Imagine my joy to take up a conversation with Diane Hassen of the Danbury Museum, just as if we had spoken last week. But we did.

Imagine my shock when Diane said that a new book had appeared on the Hamilton family and that it disagreed with my interpretation of the Hamilton genealogy in the book!
Yikes!
How wonderful that she contacted the book's author for me, so we shall see what we shall see.... He responded that he would respond....
(But I'm pretty sure I'm right....)

So 1777 has been through many more hands since we spoke last.
o my utter shock, March 2016 found that my dear friend and editor Linda Wirkner had died. Then what to do.... 
Different people have helped me with the book, Ann Westrick, Edie Hemingway, but one must never use the same pair of eyes twice, they say.

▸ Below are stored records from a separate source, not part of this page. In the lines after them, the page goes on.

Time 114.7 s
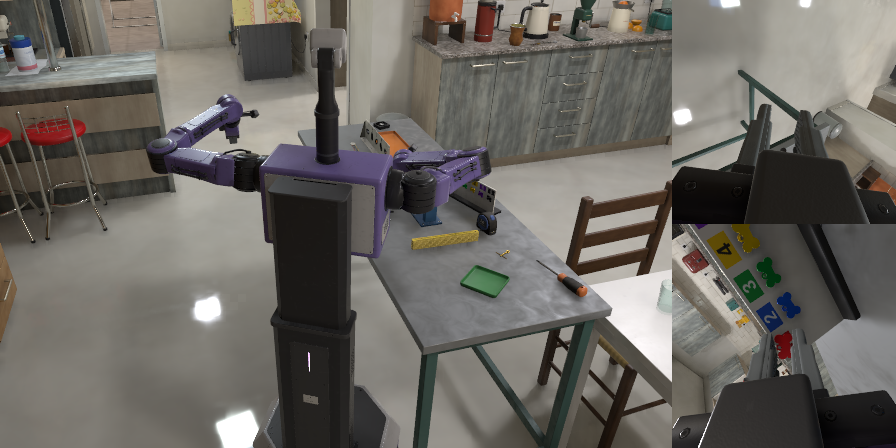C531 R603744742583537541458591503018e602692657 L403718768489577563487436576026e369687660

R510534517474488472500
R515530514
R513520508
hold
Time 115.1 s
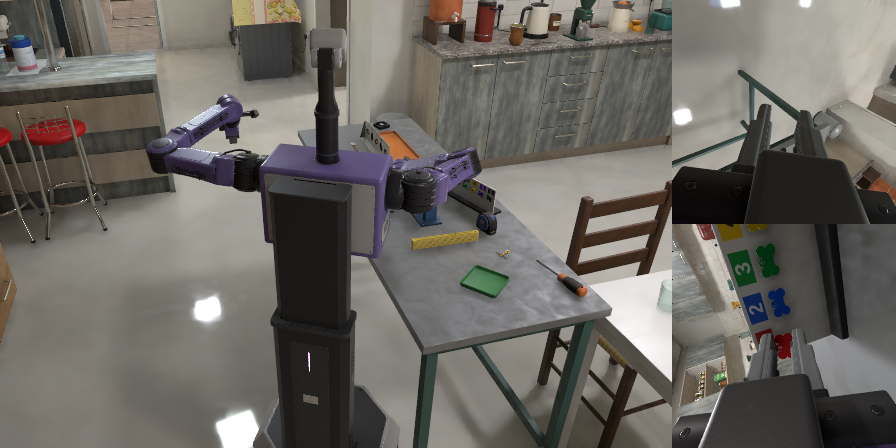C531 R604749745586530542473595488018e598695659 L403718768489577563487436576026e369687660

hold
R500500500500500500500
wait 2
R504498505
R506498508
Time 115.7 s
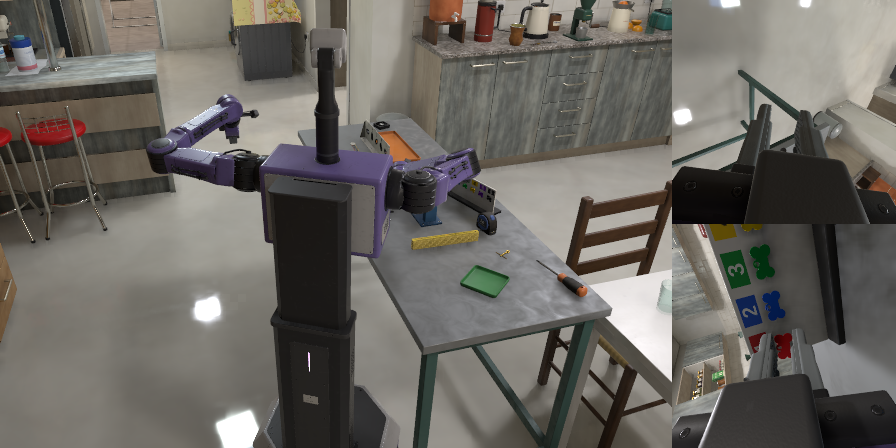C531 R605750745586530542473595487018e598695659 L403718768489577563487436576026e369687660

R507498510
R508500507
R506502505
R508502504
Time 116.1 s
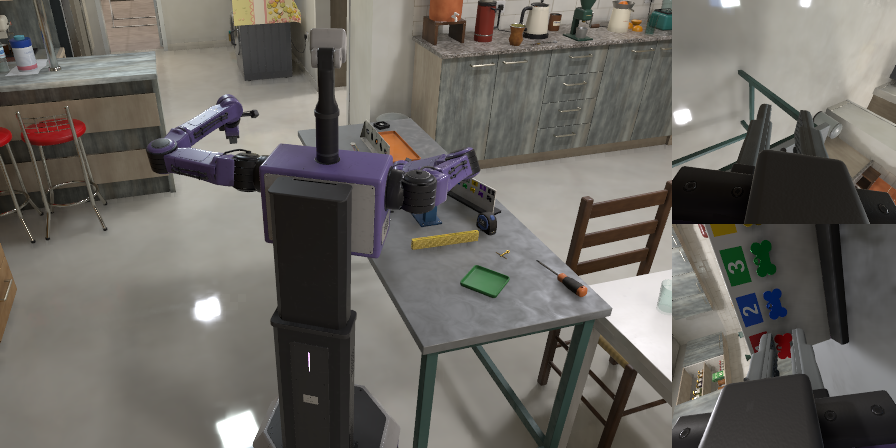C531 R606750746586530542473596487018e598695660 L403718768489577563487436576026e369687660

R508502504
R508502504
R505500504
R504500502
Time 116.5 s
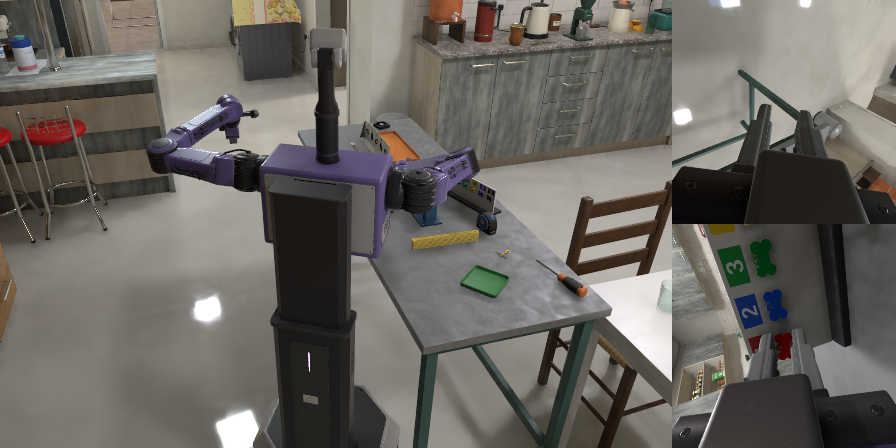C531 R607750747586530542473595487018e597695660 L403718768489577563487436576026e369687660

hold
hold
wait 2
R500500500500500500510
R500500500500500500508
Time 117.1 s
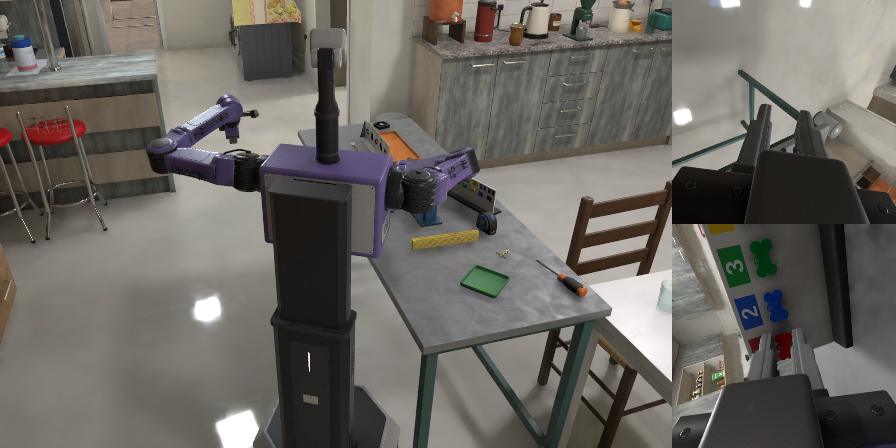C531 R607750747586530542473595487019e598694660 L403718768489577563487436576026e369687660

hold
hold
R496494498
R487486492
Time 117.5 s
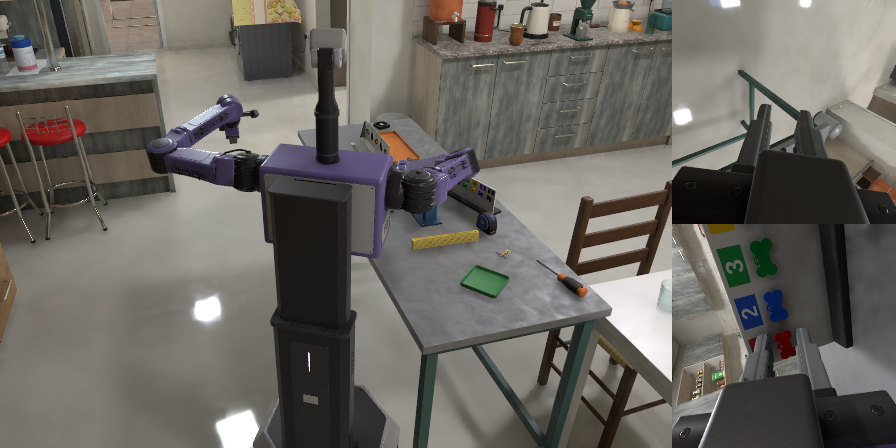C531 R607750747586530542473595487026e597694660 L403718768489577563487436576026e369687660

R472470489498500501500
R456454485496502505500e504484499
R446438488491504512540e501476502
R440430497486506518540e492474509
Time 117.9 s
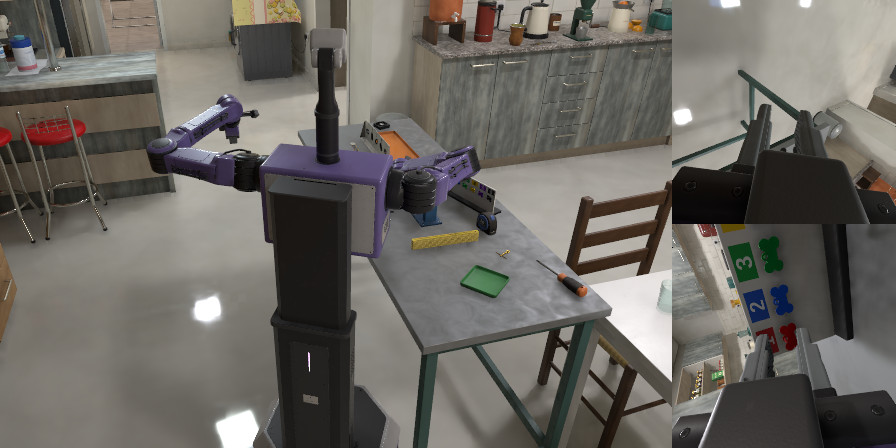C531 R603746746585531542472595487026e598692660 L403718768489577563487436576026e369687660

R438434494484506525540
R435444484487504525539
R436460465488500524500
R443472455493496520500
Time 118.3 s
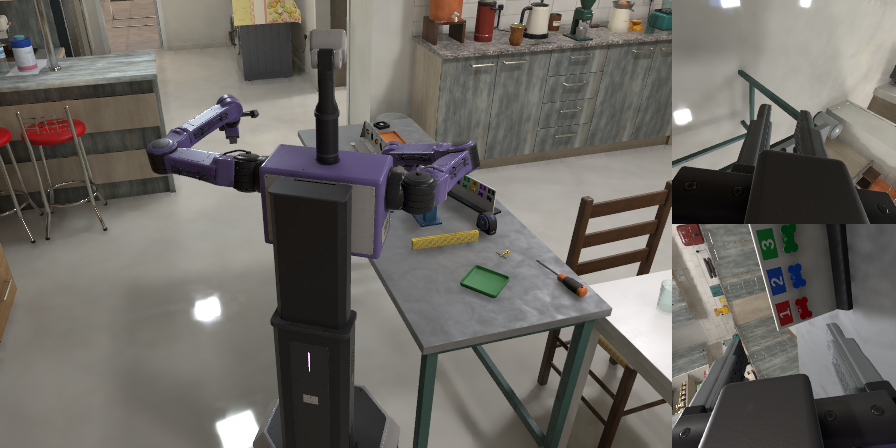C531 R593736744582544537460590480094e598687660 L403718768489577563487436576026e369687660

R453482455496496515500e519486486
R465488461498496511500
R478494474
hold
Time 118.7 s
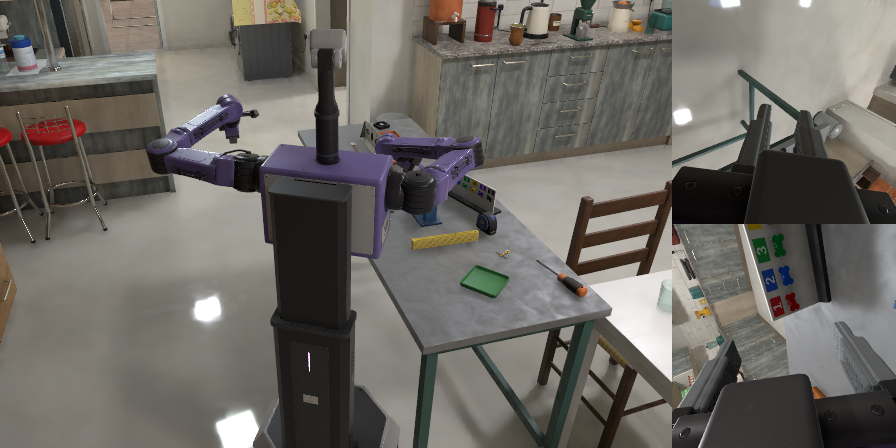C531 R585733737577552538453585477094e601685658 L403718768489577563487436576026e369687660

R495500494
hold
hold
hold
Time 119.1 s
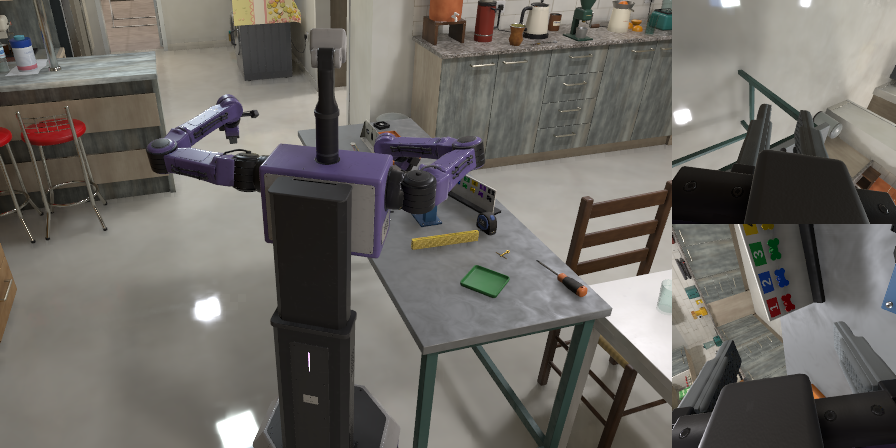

A filmscript editor I engaged asked if we could send young Joe Hamilton on a journey.
Not so much, since the book is about Danbury.
Then he wanted to know if we could blow something up.
Alas, the book is about burning! (And there was a little powder shortage issue....)
I gave up. Guess they'll make the movie when they make it.

Then 1777 journeyed to Thalia Newland and had a good romp with her. Thalia is great, but in Australia. I needed an American editor.
So best choice was everybody's favorite, Ramona deFelice Long, who had met my book before in a Pennwriter's Area 7 seminar. Definitely got good value from her!!